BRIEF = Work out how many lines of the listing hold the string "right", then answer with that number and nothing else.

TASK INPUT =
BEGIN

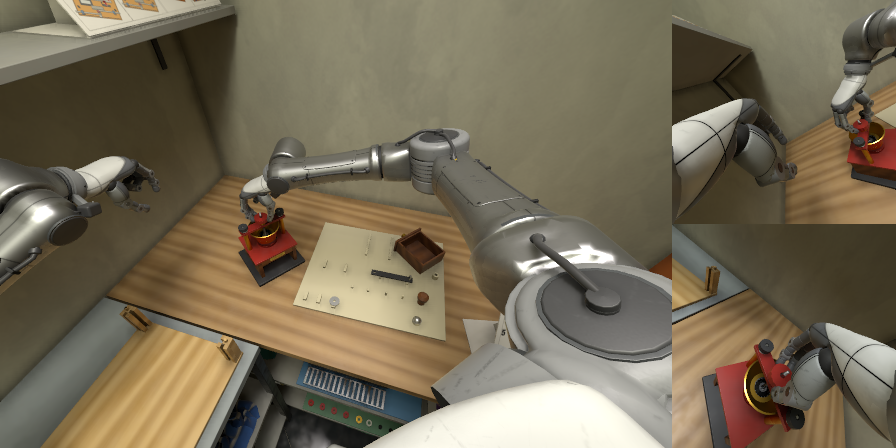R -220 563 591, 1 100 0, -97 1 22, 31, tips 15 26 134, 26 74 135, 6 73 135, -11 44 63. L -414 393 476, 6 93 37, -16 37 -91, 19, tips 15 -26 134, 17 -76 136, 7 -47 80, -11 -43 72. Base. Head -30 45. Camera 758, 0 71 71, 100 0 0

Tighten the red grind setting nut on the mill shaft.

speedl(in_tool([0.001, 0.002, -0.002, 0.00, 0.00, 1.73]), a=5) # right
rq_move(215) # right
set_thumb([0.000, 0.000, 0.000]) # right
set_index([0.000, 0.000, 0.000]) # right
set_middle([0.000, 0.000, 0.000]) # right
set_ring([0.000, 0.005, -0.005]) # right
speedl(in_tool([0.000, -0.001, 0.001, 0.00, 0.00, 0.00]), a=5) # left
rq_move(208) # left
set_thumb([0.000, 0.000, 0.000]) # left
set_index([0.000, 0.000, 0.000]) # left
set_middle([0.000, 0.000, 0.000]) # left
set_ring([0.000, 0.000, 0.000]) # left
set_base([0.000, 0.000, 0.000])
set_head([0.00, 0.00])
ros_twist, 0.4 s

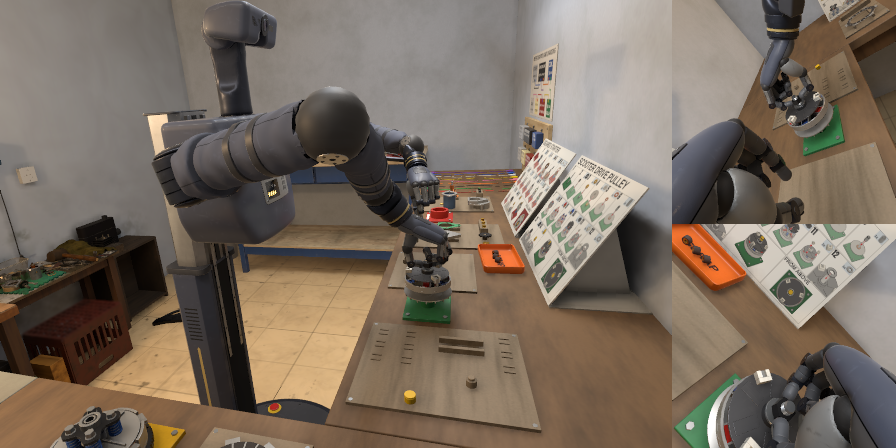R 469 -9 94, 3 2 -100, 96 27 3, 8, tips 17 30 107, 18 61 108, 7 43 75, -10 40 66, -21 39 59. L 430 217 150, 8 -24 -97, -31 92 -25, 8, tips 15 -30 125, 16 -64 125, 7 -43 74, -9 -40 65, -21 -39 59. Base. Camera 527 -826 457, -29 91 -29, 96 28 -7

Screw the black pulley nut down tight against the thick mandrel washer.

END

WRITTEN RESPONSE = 6